Alan Hunt

Personal information
- Full name: Alan James Hunt
- Born: 27 September 1959 (age 66) Dunedin, New Zealand
- Batting: Right-handed
- Bowling: Right-arm off-spin

Domestic team information
- 1981/82–1992/93: Auckland

Career statistics
| Competition | First-class | List A |
| Matches | 67 | 37 |
| Runs scored | 2,128 | 655 |
| Batting average | 24.45 | 24.25 |
| 100s/50s | 1/13 | 0/1 |
| Top score | 102 not out | 68 |
| Balls bowled | 2,550 | 198 |
| Wickets | 28 | 10 |
| Bowling average | 43.78 | 13.40 |
| 5 wickets in innings | 0 | 1 |
| 10 wickets in match | 0 | 0 |
| Best bowling | 4/26 | 5/27 |
| Catches/stumpings | 72/– | 11/– |
- Source: Cricinfo, 6 July 2023

= Alan Hunt (New Zealand cricketer) =

New Zealand cricketer and coach

Alan James Hunt (born 27 September 1959) is a former New Zealand cricketer and current coach.

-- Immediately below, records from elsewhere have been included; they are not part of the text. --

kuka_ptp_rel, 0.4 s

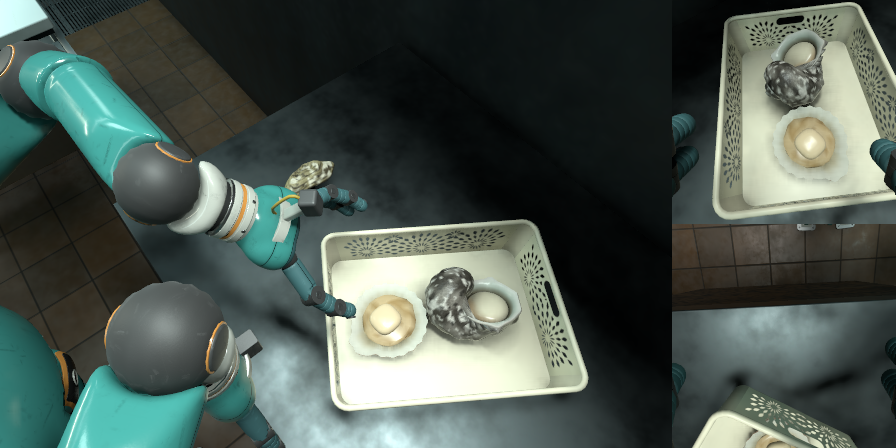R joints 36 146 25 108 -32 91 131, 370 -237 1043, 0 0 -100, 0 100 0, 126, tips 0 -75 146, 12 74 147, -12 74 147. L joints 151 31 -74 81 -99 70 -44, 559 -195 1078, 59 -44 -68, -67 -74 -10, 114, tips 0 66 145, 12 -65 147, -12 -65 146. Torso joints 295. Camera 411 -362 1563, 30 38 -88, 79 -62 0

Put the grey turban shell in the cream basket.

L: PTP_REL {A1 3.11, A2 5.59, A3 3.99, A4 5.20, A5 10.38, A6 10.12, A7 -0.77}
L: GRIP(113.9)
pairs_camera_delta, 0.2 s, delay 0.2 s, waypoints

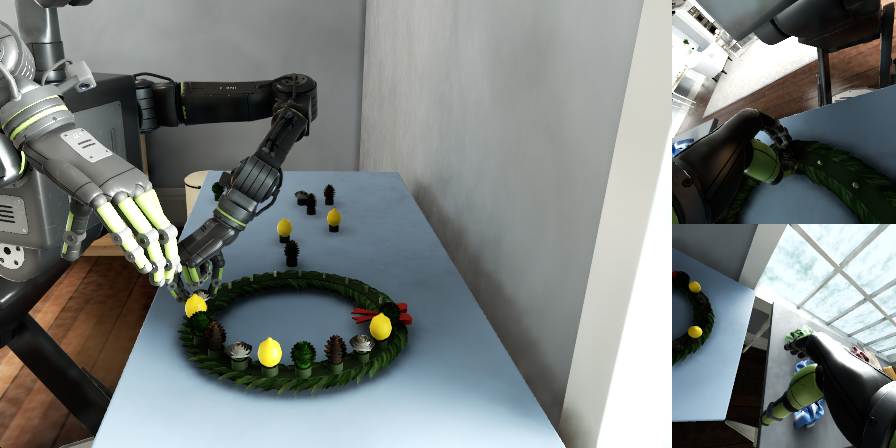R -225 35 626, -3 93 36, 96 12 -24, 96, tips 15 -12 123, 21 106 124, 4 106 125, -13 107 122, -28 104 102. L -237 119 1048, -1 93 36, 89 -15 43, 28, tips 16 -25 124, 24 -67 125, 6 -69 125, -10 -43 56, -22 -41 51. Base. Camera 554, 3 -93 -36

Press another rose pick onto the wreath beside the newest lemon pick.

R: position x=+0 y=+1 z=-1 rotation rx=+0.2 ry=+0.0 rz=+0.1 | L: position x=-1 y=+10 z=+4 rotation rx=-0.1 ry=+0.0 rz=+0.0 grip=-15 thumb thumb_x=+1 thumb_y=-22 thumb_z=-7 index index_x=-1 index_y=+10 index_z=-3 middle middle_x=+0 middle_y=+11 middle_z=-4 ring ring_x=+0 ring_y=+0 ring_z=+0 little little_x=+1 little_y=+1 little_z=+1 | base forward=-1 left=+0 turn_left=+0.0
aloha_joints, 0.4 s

He played 67 first-class and 37 List A matches for Auckland between 1980 and 1993.

Hunt was a middle-order batsman and occasional off-spin bowler. His highest first-class score was 102 not out for Auckland against Otago in 1990–91. In List A cricket his best performance was with the ball, when he took 5 for 27 off nine overs against Canterbury in 1985–86. In January 1991 he captained the New Zealand Emerging Players team in a first-class match against the touring Sri Lankans.

Hunt was the coach of Central Districts from 2010–11 to 2012–13; they won The Ford Trophy in 2011–12 and the Plunket Shield in 2012–13. In 2013 he was appointed, along with Lance Cairns, as one of New Zealand Cricket's two high performance talent scouts.